Mohon tunggu...
Giens
Giens Mohon Tunggu... Penulis - freelancer

I like reading, thinking, and writing.

Selanjutnya

Tutup

Gaya Hidup

Wayang Mbeling: Rajasa Muda vs Joyokotwing

24 Juli 2014   14:07 Diperbarui: 13 September 2015   19:11 446
+
Laporkan Konten
Laporkan Akun
Kompasiana adalah platform blog. Konten ini menjadi tanggung jawab bloger dan tidak mewakili pandangan redaksi Kompas.
Lihat foto
Gaya Hidup. Sumber ilustrasi: FREEPIK/Rawpixel

Pada zaman dahulu tersebutlah seorang pemuda bangsawan ahli politik dan strategi perang bernama Raden Wijaya. Begitulah penggalan cerita sejarah ini berawal. Raden Wijaya adalah menantu Kertanegara Raja Singasari. Saat Singasari dikalahkan Jayakatwang Bupati Gelang-Gelang, dengan strategi politiknya Raden Wijaya berhasil mendapat suaka dari Jayakatwang dan justru mendapatkan HPH atas hutan Tarik. Di Hutan Tarik itulah Raden Wijaya membangun pemukiman dan basis militer bersama para pengikutnya.

Meski mendapat suaka, dalam hati Wijaya tetap tersimpan asa untuk membalas dendam pada Jayakatwang. Sayangnya, balatentara Jayakatwang jauh lebih kuat daripada tentara Raden Wijaya. Maka asa itu tetaplah sekadar asa. Menyerang musuh yang jauh lebih kuat tanpa strategi jitu merupakan tindakan bodoh. Raden Wijaya tahu benar hal itu. Ia tetap sabar menunggu waktu yang tepat. Tentu saja sambil berusaha dan berdoa pada Tuhannya.

Akhirnya kesempatan itu pun tiba. Hal ini dari kedatangan kapal-kapal balatentara Tartar (Mongol) yang hendak menuntut balas pada Kertanegara. Sekian waktu sebelumnya, Kertanegara telah melukai utusan Tartar. Hal itu dianggap sebagai penghinaan dan tantangan berperang. Lucunya, balatentara Tartar itu sama sekali tidak tahu kalau Kertanegara telah tewas dan kerajaannya dikuasai Jayakatwang.

Raden Wijaya yang melihat peluang menghancurkan Jayakatwang segera mengirim utusan pada panglima tartar dan menawarkan kerjasama. Gayung pun bersambut. Tentara Jayakatwang tak mampu menahan gempuran tentara Tartar sehingga akhirnya hancur takluk. Maka mulailah Raden Wijaya memainkan strategi intinya. Dengan taktik 'menohok kawan seiring', Raden Wijaya mulai menghabisi balatentara Tartar yang buta medan pertempuran Jawadwipa. Akhirnya sisa-sisa pasukan Tartar berlarian ke kapal dan kembali ke negerinya.

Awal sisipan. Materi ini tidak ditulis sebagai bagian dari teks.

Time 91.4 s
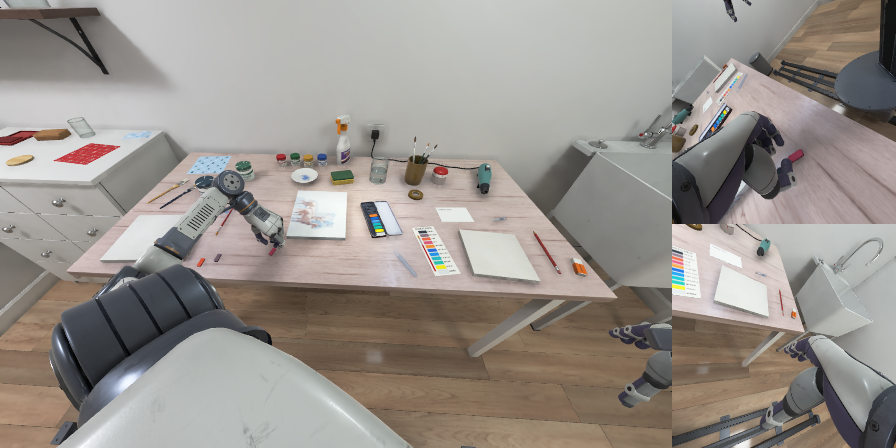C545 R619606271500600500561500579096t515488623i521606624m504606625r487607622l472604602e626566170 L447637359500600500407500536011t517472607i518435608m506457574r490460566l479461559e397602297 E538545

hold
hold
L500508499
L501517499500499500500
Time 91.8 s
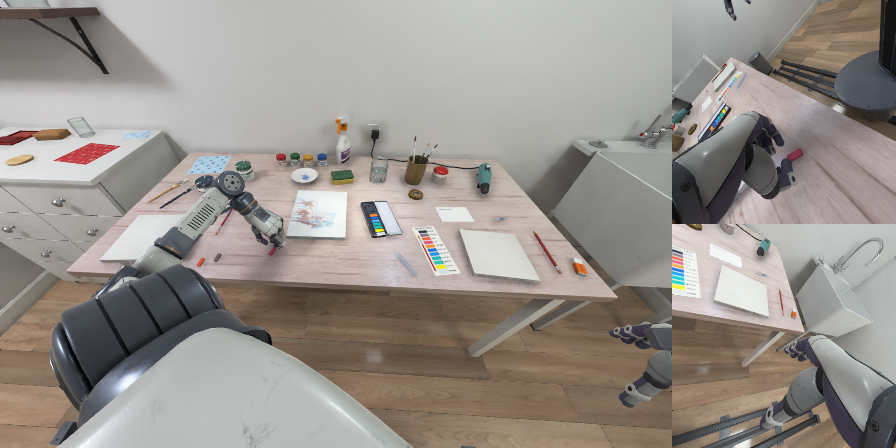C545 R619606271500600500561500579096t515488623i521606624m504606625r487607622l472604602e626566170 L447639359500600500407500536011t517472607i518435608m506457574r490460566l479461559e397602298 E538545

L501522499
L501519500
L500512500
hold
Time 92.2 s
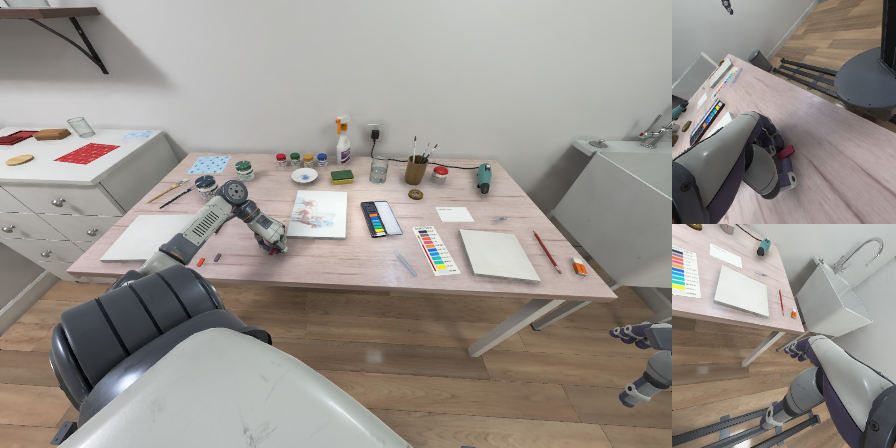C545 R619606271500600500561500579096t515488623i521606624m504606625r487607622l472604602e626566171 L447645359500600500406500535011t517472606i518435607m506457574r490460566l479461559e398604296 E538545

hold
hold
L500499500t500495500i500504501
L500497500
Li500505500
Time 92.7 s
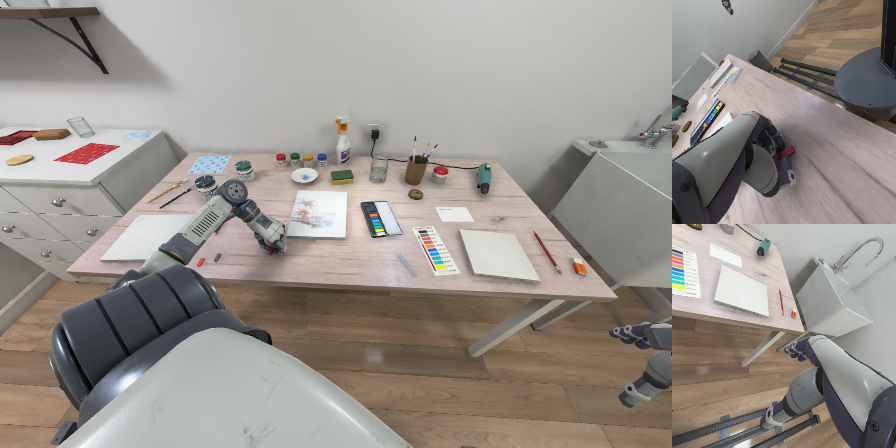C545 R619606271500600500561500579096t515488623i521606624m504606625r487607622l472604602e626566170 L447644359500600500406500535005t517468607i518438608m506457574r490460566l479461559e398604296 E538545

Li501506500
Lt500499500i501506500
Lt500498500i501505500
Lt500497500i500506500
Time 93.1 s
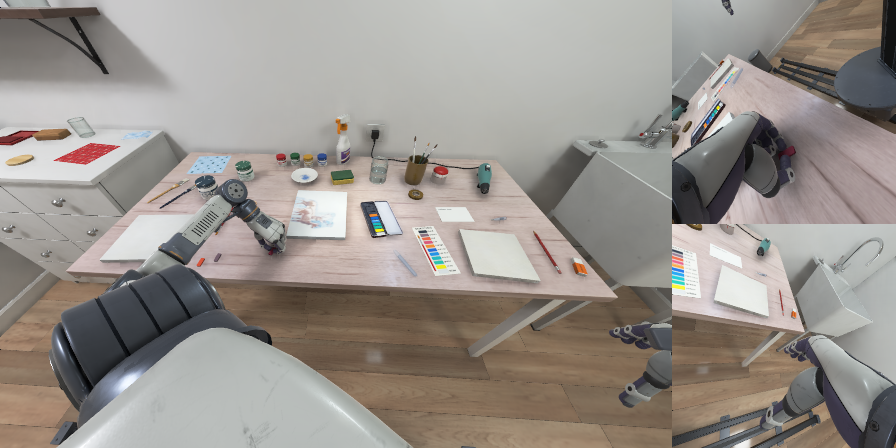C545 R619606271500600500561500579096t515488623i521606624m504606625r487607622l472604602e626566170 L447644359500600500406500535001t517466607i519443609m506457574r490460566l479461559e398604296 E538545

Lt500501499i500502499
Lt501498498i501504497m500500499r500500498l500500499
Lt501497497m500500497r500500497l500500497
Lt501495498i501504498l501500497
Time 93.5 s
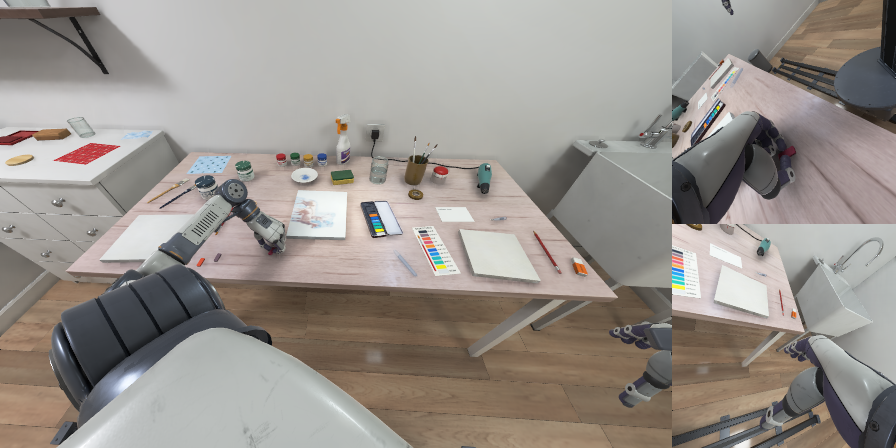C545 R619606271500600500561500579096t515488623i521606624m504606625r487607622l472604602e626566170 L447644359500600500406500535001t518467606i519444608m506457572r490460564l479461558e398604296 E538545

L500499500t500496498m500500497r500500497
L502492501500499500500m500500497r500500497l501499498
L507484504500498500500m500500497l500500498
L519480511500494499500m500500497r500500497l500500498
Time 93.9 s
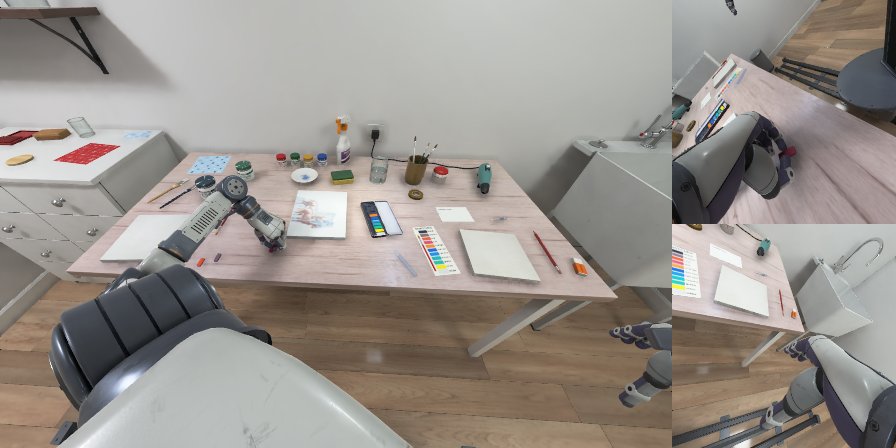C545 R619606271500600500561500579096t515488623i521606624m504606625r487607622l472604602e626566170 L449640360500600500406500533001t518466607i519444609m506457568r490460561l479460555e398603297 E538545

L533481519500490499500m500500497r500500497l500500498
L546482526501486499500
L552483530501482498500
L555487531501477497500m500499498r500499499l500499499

Sebenarnya, mundurnya tentara Tartar itu bukan murni karena kalah oleh pasukan Raden Wijaya. Panglima Tartar akhirnya tahu jika Kertanegara telah tewas sehingga tak ada artinya lagi tinggal di tanah Jawa. Lagipula, mereka harus buru-buru berlayar pulang karena jatah angin muson saat itu akan segera habis. Kalau tak segera berlayar pulang, mereka harus menunggu enam bulan lamanya, artinya, mereka akan terjebak di pulau Jawa.

Apapun itu, Raden Wijaya dan tentaranya merasa menang. Secara de facto, musuh berhasil diusir. Raden Wijaya terus membangun hutan Tarik dan akhirnya mendirikan kerajaan baru yang diberi nama Majapahit. Raden Wijaya menjadi raja pertama dan bergelar Sri Kerta RAJASA Jayawardhana.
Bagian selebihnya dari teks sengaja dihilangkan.